The Devil in the Data
April 2, 2018 § 3 Comments
Daniel Levitin has been many different things at many different times. He studied applied mathematics at MIT; enrolled at the Berklee College of Music; in his thirties he turned to cognitive psychology, studying at Stanford, University of Oregon and Berkeley and making pioneering contributions to that field. He worked as a stand up comic and contributor of jokes to other comedians. He played the piano at 4, the clarinet at 8, the saxophone at 12, and guitar at 16; by 17, he was writing songs. He was part of several bands and record labels. He executed consulting engagements for AT&T, venture capital firms, record labels, and the US Navy. As a writer, he has written articles for Billboard, Grammy, the New York Times, The Wall Street Journal, the Washington Post, the Atlantic; and he has written three bestsellers before his biggest one: the book under review.
Yet if he had done nothing else in his whole life except write this book, it would have been a life well lived.
The Field Guide to Lies and Statistics is a vital book. I strongly recommend that it be made essential reading for anyone who wants to open a Facebook or Twitter account, or who wants to hear the news on the TV. It is a survival kit for our turbulent times, as a safeguard against fake news, false advertisements, and plain old misinformation.
Why do we need a survival kit?
It isn’t that people were smarter in the past, or that the fewer sources for information that existed were more trustworthy than the ones available today. If you listened to only one person, and he consistently and systematically lied to you, well, you ended up believing a lot of things that weren’t true. Especially if that one person couched his pronouncements in an impregnable cocoon of infallibility, protected by religion, tradition, power, or what passed for cutting-edge science at the time. It usually helped that everyone you spoke to believed the same things as you did.

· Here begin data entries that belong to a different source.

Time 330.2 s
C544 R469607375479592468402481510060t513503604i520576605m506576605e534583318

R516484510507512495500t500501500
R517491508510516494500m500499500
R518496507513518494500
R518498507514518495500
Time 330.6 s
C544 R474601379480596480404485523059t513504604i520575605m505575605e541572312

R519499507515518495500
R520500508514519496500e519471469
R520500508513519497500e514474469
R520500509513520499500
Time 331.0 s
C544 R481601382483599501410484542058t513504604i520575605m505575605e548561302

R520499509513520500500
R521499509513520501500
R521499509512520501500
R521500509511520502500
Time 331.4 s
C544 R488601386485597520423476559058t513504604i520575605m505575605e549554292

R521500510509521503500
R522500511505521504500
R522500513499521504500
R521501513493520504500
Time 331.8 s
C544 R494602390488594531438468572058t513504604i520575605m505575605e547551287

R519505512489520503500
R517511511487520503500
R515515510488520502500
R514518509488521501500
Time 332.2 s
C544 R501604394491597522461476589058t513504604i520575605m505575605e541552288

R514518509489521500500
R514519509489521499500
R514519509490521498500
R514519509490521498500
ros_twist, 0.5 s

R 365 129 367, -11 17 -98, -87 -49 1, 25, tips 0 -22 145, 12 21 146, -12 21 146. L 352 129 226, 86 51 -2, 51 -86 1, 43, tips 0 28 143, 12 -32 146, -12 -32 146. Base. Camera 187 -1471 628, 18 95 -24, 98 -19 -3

Modern scientific procedure was invented precisely to guard against such tyranny. Using scientific principles, consistent and impersonal methods were devised to test the truth of statements, using data measurements and logical deduction. These methods were applied initially to questions relating to the physical world, and later, as our confidence grew, to questions relating to human life – historical, forensic, economic, medical, psychometric, meteorological, political…you name it. We used it to test our experts. “Because I say so” didn’t cut it any more. Just bring the data, we said. Prove it to us. We fought superstition with data, and we thought we had won.
Flash forward to today. We are now super-saturated with data. Facts, figures, conclusions, opinions and predictions drip off every screen we glance at. Data rubs off on us, goes into tiny nooks and crevices in our brain that we hardly knew existed, and sits there as bias, infecting our thoughts and words, and using them to infect others and propagate. We are a colonized species today: biases have subjugated and domesticated us. They use our brains for homes, they use our technology to ride from one place to another at the speed of light, and they use us to fight their battles against each other. Their weapon of choice in these battles? Data. Those sneaky little double agents.
It turns out that you can misrepresent data very easily. As I’ve said before in these pages, most people have a very poor instinct for real world data – what it looks like, at what rate it changes, what it will look like in the future. We’re also not very good at using techniques like inference and deduction to draw conclusions about data: we make mistakes while applying them, or we reserve our scientific skepticism only for statements we are already biased against.
And when we move out of the realm of arithmetic and into that of statistical distributions and probabilities, we’re way out of our depth. We expect certainty and simple linear relationships. Most importantly, many of us feel intimidated by numbers and readily accept anything said in complicated words by people in white lab-coats.
Yet, the only test of veracity for practically any statement about our societies requires a grasp of statistics. Every one of us requires this: because on social media, everyone is an expert. Data can be retweeted, forwarded or shared from a million sources, and it is far easier to ascertain the truth in the statement itself than to ascertain the expertise (or even identity) of the original author of the statement.
So, when a celebrity publishes a book in which he says, “The likelihood of death by pool (1 in 11,000) versus death by gun (1 in 1 million-plus) isn’t even close”, he is either deliberately misleading his readers or demonstrating a poor understanding of conditional probability and of the pitfalls of using crude arithmetic averages. And it isn’t about how many copies of his book he has sold, or what I say about him: you can work out for yourself if he’s a charlatan. All you need is a high-school understanding of statistics, explained in layman’s language in Levitin’s book.
Yes, prejudice and superstition are still our masters, and they keep us in chains. But nobody else can fight this war of liberation for us. We need to cast off the shackles ourselves – and Levitin’s book tells us how.